Jillian didn't come in. Pam explained that she had stayed at school for the dramatic society and had gone back with Sharon for tea. This, Alan was certain, was not so. She was somewhere with a boy. He was an observant person and Pam was not, and from various things he had heard and noticed he knew that, though only fifteen, Jillian was not a virgin and hadn't been for some time. Of course he also knew that as a responsible parent he ought to discuss this with Pam and try to stop Jillian or just get her on the pill. He was sure she was promiscuous and that the whole thing ought not just to be ignored, but he couldn't discuss anything with Pam. She and Pop and Jillian had only two moods, apathy and anger. Pam would fly into a rage if he told her, and if he insisted, which he couldn't imagine doing, she would scream at Jillian and take her to a doctor to be examined for an intact hymen or pregnancy or venereal disease, or the lot for all he knew.

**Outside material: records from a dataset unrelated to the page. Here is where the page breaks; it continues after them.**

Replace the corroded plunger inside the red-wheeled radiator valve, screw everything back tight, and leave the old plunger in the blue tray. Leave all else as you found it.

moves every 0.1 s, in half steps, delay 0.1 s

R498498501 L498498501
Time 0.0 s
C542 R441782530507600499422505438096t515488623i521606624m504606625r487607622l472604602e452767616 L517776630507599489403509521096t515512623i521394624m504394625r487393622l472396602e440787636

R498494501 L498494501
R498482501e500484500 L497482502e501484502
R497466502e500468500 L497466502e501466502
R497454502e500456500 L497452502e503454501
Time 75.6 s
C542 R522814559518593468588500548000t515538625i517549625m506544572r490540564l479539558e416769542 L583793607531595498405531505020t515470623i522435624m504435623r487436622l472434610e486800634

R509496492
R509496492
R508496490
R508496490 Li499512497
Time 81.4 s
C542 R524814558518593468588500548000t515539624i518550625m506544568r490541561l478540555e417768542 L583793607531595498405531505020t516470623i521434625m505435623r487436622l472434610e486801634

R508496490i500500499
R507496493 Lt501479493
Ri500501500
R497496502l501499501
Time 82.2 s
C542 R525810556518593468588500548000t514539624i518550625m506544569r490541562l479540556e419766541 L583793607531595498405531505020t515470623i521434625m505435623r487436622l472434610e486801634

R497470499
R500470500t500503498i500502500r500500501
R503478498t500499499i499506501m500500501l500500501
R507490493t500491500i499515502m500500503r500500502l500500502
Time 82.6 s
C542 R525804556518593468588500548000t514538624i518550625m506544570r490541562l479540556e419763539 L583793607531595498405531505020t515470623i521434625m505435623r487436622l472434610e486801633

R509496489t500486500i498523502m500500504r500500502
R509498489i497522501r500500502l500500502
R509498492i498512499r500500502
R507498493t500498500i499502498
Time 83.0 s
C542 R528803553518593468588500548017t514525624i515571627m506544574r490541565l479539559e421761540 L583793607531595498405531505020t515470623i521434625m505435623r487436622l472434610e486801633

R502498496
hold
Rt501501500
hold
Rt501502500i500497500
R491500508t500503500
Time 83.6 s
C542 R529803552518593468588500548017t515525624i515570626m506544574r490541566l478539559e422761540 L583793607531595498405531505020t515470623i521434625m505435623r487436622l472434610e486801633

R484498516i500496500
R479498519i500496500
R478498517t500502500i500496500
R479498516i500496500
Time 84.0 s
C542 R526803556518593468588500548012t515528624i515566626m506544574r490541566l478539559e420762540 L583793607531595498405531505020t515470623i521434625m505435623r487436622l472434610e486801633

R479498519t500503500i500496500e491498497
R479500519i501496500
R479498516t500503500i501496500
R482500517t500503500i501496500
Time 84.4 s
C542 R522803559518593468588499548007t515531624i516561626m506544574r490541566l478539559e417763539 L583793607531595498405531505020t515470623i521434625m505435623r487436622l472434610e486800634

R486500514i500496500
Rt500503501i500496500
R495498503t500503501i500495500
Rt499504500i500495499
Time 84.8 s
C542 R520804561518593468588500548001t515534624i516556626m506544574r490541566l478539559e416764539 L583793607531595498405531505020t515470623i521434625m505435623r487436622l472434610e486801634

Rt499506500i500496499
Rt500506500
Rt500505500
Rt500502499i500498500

In spite of Christopher's arrant selfishness and bad manners, Alan liked him much better than he liked Jillian. Christopher was good-looking and successful and, besides that, he was his ally against Wilfred Summitt. If anyone could make Pop leave it would be Christopher. Having helped himself to liver, he started in on his grandfather with that savage and, in fact, indefensible teasing which he did defend on the grounds that it was ‘all done in fun'.